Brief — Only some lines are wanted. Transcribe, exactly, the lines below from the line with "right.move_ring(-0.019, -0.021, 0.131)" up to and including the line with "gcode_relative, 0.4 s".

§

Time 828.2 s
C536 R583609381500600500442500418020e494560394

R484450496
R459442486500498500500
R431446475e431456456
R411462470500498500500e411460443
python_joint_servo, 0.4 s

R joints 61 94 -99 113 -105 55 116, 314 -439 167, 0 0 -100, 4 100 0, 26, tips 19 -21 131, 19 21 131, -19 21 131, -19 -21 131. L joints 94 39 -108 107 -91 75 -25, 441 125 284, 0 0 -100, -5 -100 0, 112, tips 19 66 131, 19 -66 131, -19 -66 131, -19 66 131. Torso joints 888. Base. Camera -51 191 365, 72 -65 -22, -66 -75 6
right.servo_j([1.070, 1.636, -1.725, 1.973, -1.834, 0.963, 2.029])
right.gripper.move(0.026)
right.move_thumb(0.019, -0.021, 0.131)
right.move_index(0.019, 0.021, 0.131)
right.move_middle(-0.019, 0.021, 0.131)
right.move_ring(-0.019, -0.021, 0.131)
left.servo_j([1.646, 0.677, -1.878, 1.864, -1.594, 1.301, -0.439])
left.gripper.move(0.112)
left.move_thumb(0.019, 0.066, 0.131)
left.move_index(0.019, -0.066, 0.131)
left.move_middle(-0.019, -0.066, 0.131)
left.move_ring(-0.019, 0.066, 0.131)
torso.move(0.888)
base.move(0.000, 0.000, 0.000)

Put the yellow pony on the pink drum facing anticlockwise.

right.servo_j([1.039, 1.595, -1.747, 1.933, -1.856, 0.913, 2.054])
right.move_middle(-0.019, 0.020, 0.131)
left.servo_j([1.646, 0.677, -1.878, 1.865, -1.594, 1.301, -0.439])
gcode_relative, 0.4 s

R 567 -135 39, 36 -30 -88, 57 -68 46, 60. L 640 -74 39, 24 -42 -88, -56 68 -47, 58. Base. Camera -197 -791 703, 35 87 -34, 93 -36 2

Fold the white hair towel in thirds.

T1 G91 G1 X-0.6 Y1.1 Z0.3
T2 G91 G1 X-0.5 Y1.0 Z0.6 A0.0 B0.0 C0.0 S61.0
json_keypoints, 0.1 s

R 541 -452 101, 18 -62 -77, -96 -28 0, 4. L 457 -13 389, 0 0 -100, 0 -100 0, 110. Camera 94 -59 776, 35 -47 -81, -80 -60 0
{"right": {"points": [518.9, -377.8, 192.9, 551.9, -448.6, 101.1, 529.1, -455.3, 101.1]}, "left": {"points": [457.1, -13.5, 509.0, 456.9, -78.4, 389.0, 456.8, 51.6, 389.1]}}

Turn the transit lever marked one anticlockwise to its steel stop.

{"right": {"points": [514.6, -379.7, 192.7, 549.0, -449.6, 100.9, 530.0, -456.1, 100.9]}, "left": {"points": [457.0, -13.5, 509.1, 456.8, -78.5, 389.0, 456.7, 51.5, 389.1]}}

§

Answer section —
right.move_ring(-0.019, -0.021, 0.131)
left.servo_j([1.646, 0.677, -1.878, 1.864, -1.594, 1.301, -0.439])
left.gripper.move(0.112)
left.move_thumb(0.019, 0.066, 0.131)
left.move_index(0.019, -0.066, 0.131)
left.move_middle(-0.019, -0.066, 0.131)
left.move_ring(-0.019, 0.066, 0.131)
torso.move(0.888)
base.move(0.000, 0.000, 0.000)

Put the yellow pony on the pink drum facing anticlockwise.

right.servo_j([1.039, 1.595, -1.747, 1.933, -1.856, 0.913, 2.054])
right.move_middle(-0.019, 0.020, 0.131)
left.servo_j([1.646, 0.677, -1.878, 1.865, -1.594, 1.301, -0.439])
gcode_relative, 0.4 s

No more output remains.